Fig. 3 SEM images of the MWCNTs@BSA-MIPILs prepared with different amount of cross-linker NNMBA: 0 mg (a); 20 mg (b); 50 mg (c); 100 mg (d); 150 mg (e); 200 mg (f); 250 mg (g); 300 mg (h).

Optimization of incubation pH on adsorption

Fig. 4 compares the amounts of BSA adsorbed by MWCNTs@BSA-MIPILs and MWCNTs@NIPILs under different pH conditions. The result showed that the adsorption capacity of the MWCNTs@BSA-MIPILs was greatly affected by incubation pH as compared to the MWCNTs@NIPILs. The adsorption capacity and imprinting factor was largest for the MWCNTs@BSA-MIPILs at an incubation pH of 4.7. This can be explained as follows: the charge of the proteins depends on the pK_a of the amino acid side chains and on the pH of the incubation solution.
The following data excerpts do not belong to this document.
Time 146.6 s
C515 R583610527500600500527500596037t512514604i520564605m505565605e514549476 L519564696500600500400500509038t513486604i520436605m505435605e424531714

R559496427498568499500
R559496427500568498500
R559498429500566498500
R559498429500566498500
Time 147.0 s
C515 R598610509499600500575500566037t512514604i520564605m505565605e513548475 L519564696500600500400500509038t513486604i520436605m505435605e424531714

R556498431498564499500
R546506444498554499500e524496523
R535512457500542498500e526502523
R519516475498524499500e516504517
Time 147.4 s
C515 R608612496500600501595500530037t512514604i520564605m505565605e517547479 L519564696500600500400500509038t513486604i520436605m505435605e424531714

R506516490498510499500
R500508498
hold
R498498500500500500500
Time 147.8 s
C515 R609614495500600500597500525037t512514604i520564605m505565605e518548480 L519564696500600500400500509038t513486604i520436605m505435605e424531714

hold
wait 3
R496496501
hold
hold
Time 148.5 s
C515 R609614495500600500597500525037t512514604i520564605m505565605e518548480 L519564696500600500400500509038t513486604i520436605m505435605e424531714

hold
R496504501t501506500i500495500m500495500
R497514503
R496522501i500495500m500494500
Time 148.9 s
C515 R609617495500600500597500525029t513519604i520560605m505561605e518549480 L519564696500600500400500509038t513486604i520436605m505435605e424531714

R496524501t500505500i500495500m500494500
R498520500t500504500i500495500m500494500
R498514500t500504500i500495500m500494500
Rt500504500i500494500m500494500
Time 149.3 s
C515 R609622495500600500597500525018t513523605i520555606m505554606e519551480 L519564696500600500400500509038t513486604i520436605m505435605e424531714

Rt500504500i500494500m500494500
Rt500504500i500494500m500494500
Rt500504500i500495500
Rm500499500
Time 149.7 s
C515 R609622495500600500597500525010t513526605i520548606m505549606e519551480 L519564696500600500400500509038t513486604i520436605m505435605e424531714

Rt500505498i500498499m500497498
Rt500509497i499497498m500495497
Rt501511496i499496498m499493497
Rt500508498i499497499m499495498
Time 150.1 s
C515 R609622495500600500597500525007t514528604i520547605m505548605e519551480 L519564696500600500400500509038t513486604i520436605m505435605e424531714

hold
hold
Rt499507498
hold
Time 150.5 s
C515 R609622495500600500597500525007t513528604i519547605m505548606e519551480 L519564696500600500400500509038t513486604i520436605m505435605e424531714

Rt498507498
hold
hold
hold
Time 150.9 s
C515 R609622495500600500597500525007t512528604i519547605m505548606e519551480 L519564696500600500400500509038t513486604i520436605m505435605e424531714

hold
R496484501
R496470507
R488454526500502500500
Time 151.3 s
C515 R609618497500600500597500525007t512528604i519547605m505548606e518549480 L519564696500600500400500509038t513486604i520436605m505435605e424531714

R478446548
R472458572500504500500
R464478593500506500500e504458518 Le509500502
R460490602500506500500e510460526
The pK_a value of the side chain of the aspartic acid, glutaminc acid, cysteine and tyrosine was 3.9, 4.2, 8.3 and 10.1, respectively. The pK_a value of the side chain of the histidine, lysine and arginine was 6.0, 10.5 and 12.5, respectively. At an incubation pH of 4.7, the aspartic acid and glutaminc acid side chains are negative charged, the cysteine and tyrosine side chains are uncharged, and the histidine, lysine and arginine side chains are positive charged. Therefore, the electrostatic interaction between the negative charged side chains of BSA and the positive charged imidazolium cations of the PILs was very weak at a pH of 4.7. Moreover, the N atoms in the imidazolium cations of the PILs can act as proton acceptors, and the active hydrogen in the amino acid side chains of the BSA template can serve as proton donors. Therefore, the hydrogen bonding interaction between BSA and the PILs was very strong at a pH of 4.7. However, the negative charged side chains will increase, and the active hydrogen in the amino acid side chains will decrease greatly because of the continuous losses of the H⁺ ions with increasing pH value, which will lead to an enhanced electrostatic interaction and a weakened hydrogen bonding interaction between BSA and the PILs. The high adsorption capacity and imprinting effect at pH 4.7 indicated that the hydrogen bonding interaction played a more important role than the electrostatic interaction in the recognition of BSA.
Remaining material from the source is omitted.